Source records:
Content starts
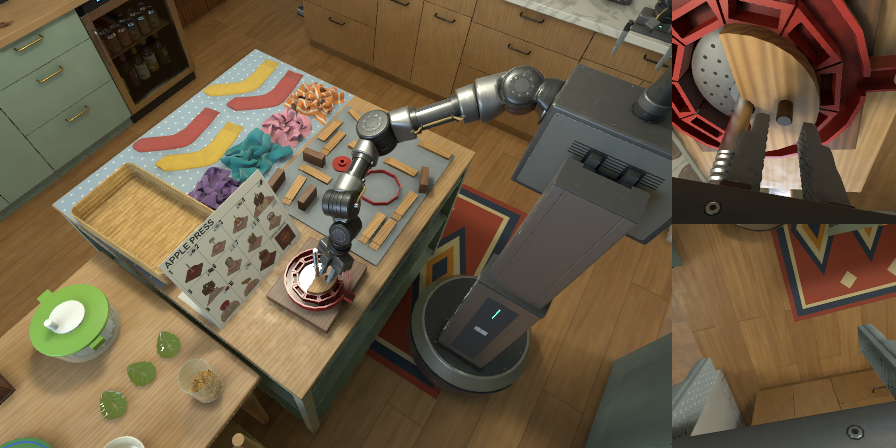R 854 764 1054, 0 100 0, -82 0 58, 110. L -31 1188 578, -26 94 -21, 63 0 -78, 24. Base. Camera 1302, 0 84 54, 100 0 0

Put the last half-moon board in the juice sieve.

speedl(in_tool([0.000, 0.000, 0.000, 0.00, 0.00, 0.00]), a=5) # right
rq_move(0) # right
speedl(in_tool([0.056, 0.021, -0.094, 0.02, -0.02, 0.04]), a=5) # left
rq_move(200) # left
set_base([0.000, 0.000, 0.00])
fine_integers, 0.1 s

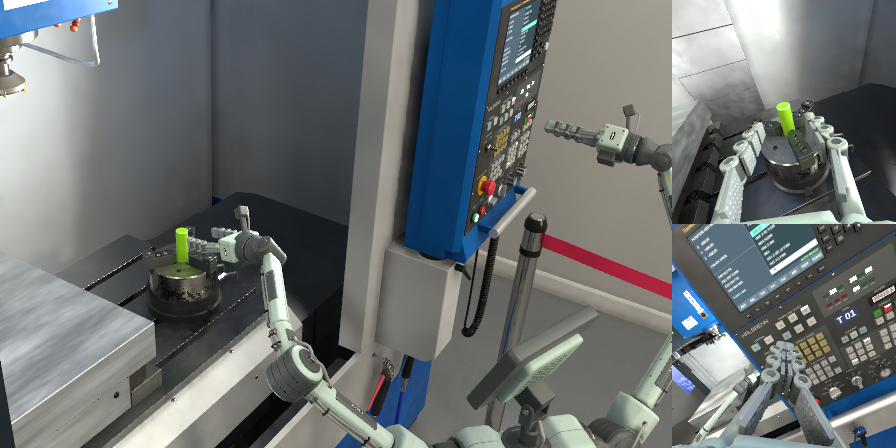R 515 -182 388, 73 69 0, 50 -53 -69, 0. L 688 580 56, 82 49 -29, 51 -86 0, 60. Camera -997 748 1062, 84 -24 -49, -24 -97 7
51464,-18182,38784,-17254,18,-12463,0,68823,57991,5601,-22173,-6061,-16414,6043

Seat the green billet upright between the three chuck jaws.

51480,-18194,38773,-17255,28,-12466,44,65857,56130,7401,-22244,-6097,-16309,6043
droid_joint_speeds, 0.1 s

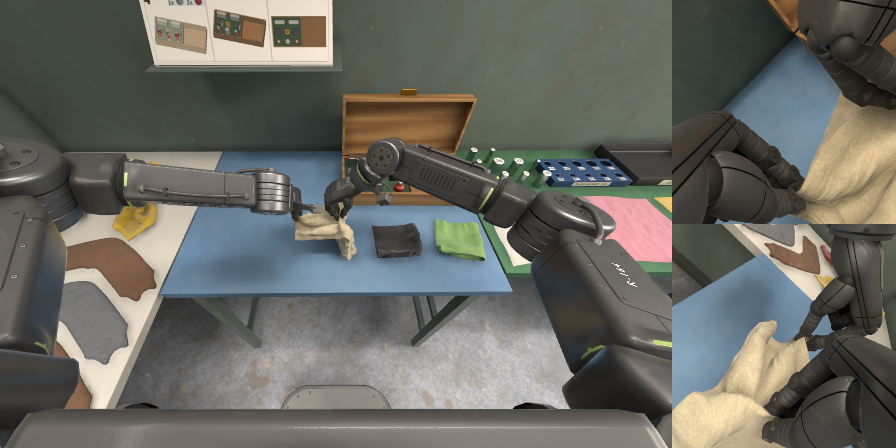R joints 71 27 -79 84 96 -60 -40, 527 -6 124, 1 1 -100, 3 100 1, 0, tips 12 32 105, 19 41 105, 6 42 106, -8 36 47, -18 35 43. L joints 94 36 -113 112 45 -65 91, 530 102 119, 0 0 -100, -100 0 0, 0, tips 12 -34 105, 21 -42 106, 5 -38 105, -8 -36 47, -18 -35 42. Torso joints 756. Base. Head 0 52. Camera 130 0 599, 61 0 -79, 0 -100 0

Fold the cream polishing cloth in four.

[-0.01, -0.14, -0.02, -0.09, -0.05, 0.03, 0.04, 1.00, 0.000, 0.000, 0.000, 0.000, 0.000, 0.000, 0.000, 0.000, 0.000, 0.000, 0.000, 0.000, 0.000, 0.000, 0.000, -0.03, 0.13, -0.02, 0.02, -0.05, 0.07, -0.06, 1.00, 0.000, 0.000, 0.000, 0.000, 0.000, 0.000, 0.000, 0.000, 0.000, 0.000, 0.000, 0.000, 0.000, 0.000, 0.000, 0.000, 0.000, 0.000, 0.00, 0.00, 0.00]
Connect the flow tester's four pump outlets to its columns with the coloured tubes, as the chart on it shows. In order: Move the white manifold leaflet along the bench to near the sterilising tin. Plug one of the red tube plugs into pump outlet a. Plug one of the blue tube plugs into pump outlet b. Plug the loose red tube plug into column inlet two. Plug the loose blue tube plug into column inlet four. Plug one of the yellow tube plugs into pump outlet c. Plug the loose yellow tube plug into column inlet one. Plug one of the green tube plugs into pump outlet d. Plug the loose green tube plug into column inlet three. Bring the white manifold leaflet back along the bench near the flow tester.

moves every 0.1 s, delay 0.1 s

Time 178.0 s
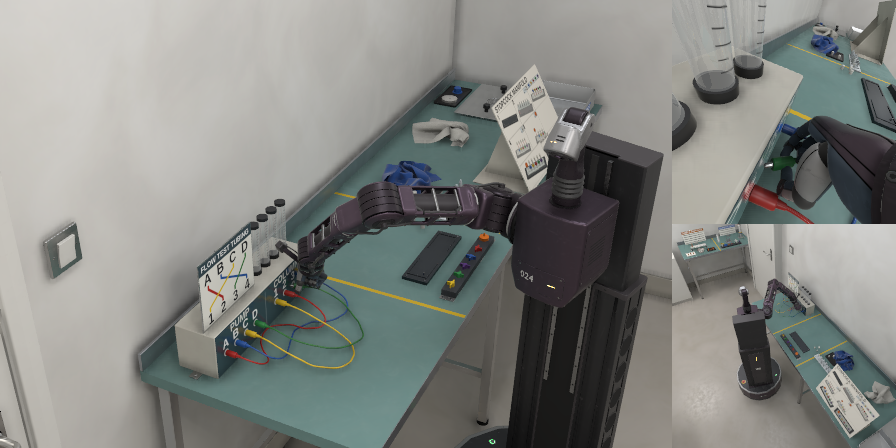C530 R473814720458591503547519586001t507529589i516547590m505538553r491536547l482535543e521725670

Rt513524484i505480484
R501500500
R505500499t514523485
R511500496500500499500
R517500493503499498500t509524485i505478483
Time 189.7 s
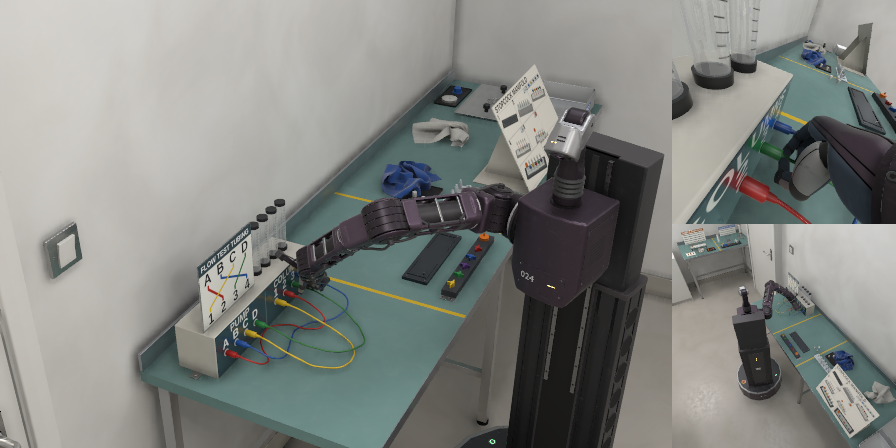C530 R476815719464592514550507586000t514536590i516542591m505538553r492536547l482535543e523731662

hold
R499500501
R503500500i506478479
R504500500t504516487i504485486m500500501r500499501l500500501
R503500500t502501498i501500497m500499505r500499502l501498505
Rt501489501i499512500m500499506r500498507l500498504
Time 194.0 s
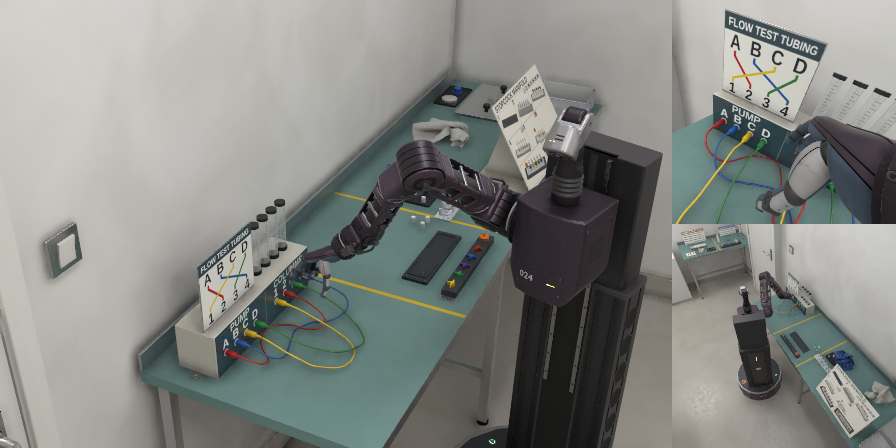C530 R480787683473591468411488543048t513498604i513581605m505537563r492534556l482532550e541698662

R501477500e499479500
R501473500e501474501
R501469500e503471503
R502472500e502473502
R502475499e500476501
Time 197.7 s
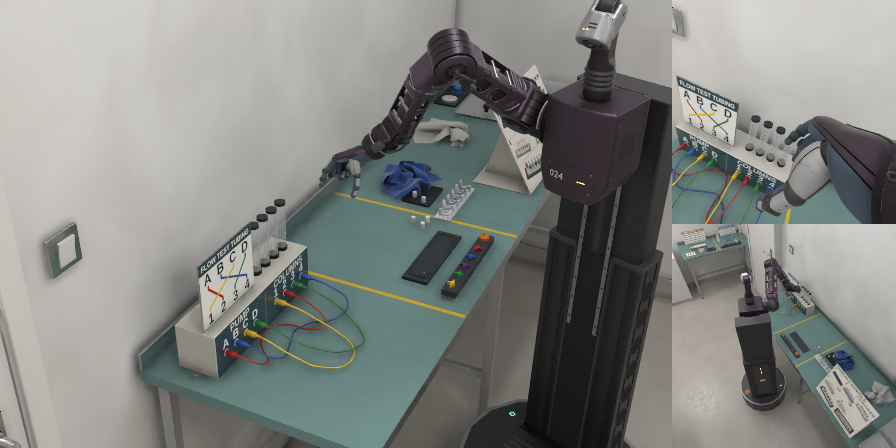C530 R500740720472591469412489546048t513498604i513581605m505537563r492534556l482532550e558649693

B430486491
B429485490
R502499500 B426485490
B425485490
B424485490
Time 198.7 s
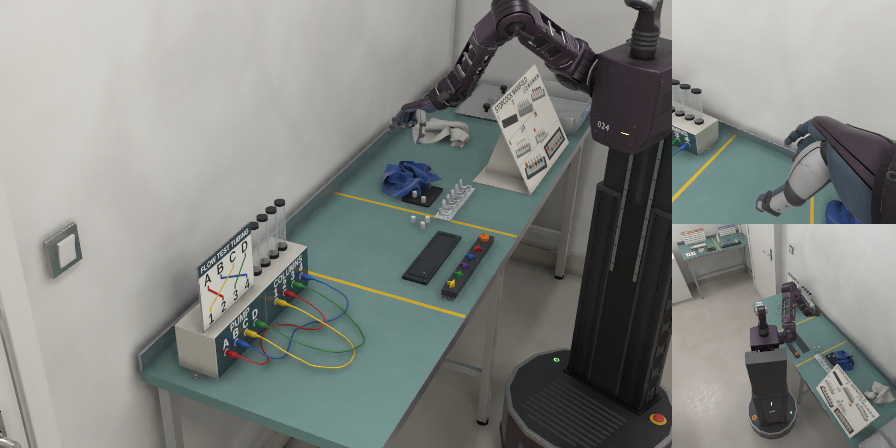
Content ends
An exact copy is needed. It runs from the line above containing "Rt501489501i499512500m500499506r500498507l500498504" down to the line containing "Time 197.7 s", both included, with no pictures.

Rt501489501i499512500m500499506r500498507l500498504
Time 194.0 s
C530 R480787683473591468411488543048t513498604i513581605m505537563r492534556l482532550e541698662

R501477500e499479500
R501473500e501474501
R501469500e503471503
R502472500e502473502
R502475499e500476501
Time 197.7 s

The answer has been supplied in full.